吉田一郎不可触世界『えぴせし』怪人が生み出す人工物+人間の圧倒的美しさ

2020.05.12

ZAZEN BOYSを脱退して以降、TK from 凛として時雨からももいろクローバーZに至るさまざまなサポートを務めてきた吉田一郎が、5年ぶりの新作をついに完成。前作と同様に、作詞/作曲、アレンジ、楽器演奏、エンジニアリングまでをみずからが手掛けた本作は、80年代のエレポップ~ニューウェイヴへの愛情を基盤に、マシーン・ファンクやバレアリックなダンス・ミュージックを横断する当人の作家性がより色濃く反映された作品に。シンコペーションするリズムにラップを乗せた“B面のまほろば”、岡村ちゃんばりの歌唱を披露する“phoenixboy”あたりは表現力の高まりを感じさせるが、ただ快楽的というわけではなくどこか寂寥感が漂っているのは、シンガー・ソングライターとしての彼の本分だと言えよう。

 


もはやZAZEN BOYSの元ベーシストという肩書は不要な吉田一郎によるソロ・プロジェクトの、初作にして名作『あぱんだ』(2015年)より5年ぶりとなるセカンド・アルバム。

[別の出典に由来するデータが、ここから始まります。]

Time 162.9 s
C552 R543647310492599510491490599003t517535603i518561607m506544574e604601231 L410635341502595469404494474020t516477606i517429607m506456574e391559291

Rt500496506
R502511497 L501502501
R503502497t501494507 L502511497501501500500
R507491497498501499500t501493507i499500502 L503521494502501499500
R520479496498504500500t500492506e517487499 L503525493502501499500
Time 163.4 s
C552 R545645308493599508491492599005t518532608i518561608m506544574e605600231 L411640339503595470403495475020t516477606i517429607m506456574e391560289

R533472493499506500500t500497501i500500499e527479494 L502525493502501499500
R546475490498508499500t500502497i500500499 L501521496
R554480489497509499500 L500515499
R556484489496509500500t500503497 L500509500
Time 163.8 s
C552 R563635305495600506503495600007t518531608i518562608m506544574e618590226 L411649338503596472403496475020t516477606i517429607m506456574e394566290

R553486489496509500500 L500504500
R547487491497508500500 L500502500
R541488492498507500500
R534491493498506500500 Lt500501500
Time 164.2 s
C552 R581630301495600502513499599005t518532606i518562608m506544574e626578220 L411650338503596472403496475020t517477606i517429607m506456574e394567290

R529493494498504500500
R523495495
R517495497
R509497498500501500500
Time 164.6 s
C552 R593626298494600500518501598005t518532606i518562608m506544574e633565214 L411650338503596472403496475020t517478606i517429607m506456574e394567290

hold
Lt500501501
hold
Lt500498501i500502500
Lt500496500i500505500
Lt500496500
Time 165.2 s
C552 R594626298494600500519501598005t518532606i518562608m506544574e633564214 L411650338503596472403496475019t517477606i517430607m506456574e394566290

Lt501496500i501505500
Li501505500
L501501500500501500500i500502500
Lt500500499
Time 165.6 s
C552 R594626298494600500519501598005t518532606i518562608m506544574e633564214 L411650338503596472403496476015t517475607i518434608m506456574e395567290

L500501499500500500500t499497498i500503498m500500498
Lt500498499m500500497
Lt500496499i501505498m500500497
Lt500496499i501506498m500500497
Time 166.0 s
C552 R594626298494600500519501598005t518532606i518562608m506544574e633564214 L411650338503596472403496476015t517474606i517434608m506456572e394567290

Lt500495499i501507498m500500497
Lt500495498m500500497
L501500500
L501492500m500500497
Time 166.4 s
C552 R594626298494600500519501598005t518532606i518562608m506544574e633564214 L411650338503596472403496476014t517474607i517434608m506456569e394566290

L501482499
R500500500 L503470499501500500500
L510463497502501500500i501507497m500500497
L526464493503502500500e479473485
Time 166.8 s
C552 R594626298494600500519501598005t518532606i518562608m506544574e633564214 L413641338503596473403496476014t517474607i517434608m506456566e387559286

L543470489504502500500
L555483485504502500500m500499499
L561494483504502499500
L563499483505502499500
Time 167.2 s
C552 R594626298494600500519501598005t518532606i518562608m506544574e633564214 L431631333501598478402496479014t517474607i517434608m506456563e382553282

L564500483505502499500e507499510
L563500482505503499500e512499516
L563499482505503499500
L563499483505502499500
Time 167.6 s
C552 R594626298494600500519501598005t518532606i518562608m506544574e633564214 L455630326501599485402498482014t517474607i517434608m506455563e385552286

前作の流れは汲みつつも、ちょっと照れ笑いが含まれていたような前作を真顔でアップデートしたような全10曲が並ぶ。人工的なビートに吉田の歌やベースが交わって、全体的に得も言われぬ美しさを醸し出しており、タイトルの『えぴせし』(EPITHESI)も、〈EPITHESIS〉(エピテーゼ=欠損した身体の一部を補う人工の医療具)からさらに一文字欠損した言葉だと思えば納得がいく。喩えるなら、無機質な箱の中に怪しい画家がいて、何年もひたすら美しい風景画を描いているとか、武道の達人がひたすら美しい演武を繰り広げているとかいったような……ある種の狂気すら感じられる美しさ。

歌唱、トラックはもちろんのこと、前作の名曲“暗渠”をそのままアップデートしたような“B面のまほろば”でのラップ的フロウやバッキバキのベースなど、細部に宿る個性も聴きどころでありつつ、それでいてスムーズに聴けて切なさも残るのがニクい。前作を超える大傑作。